Passend zum Schwerpunkt der diesjährigen Stiftungsarbeit: „Deutschland in den 20er Jahren: Was tun gegen Hass und Spaltung?“ geht die mit 20.000 Euro dotierte Auszeichnung an die Kampagne „No Hate Speech Movement“

Der Kampagne „No Hate Speech Movement“ engagiert sich gegen Online-Hetze.
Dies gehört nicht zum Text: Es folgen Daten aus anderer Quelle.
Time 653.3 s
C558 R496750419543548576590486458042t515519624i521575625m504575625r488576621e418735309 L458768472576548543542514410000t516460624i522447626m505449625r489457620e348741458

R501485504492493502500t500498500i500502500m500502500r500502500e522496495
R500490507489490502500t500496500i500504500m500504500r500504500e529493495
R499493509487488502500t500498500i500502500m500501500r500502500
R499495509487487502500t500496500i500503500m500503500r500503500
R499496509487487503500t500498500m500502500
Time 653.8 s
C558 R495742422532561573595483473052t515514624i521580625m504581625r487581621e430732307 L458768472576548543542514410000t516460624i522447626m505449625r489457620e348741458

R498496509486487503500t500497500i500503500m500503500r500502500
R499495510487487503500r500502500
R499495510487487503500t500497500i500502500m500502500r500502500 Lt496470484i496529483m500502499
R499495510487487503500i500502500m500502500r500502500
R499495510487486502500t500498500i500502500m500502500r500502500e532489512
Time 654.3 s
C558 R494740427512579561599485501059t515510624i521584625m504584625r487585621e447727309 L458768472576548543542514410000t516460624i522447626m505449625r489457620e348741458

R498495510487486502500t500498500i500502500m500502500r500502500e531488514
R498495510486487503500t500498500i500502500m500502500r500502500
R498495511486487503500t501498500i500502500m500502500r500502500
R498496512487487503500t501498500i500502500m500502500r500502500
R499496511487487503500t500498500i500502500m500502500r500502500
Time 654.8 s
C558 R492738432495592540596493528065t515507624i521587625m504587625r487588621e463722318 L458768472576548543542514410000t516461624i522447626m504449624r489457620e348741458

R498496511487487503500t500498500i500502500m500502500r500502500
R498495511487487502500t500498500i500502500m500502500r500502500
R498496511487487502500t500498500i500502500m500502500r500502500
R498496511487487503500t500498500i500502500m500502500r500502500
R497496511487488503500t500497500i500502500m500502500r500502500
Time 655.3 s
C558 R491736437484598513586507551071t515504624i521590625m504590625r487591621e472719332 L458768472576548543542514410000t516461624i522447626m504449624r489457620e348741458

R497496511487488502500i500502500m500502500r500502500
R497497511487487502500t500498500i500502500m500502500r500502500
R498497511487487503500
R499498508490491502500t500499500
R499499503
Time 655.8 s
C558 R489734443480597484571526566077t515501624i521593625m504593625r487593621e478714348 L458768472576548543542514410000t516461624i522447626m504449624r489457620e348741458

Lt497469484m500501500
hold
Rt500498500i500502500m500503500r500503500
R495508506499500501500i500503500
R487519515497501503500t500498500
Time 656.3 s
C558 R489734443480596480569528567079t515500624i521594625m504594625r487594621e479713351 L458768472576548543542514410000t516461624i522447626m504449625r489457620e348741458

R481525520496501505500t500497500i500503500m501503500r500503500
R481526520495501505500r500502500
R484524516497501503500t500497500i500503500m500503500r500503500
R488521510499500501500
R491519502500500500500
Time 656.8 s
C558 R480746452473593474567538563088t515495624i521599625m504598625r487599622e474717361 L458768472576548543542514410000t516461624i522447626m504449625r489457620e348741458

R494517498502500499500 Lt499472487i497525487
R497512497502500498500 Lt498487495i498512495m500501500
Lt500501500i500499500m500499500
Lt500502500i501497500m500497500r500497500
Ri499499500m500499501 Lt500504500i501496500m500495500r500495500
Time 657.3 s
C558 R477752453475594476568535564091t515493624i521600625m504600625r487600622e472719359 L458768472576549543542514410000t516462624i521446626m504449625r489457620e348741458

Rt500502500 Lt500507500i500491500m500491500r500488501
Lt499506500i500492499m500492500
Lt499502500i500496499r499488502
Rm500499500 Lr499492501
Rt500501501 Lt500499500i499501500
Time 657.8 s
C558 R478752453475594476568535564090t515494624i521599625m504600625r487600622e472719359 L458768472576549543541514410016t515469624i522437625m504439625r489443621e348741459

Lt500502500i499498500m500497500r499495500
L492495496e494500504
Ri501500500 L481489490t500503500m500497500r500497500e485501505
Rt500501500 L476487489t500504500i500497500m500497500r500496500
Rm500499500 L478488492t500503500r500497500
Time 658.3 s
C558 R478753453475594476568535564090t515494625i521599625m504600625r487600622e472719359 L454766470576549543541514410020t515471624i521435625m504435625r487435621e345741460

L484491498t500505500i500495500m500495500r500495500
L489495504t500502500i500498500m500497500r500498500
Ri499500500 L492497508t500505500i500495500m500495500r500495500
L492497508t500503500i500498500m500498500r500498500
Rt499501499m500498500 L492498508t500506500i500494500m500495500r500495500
In Deutschland koordiniert das journalistische Netzwerk „Neue deutschen Medienmacher*innen“ seit 2016 die vom Europarat entwickelte Kampagne. Das Projekt bietet Unterstützung im Umgang mit Hassbotschaften im Internet an. Nutzerinnen und Nutzer in sozialen Netzwerken lernen durch die Kampagne, sich klar gegen Hetze zu positionieren. „‚No Hate Speech Movement‘ leistet einen wesentlichen Beitrag dazu, dass Hasspostings im Netz eingedämmt und Täterinnen und Täter angeklagt werden. Vor allem gelingt es der Kampagne, junge Menschen für das Thema zu sensibilisieren“, erklärt Agata Klaus, Geschäftsführerin der Deutschen Nationalstiftung.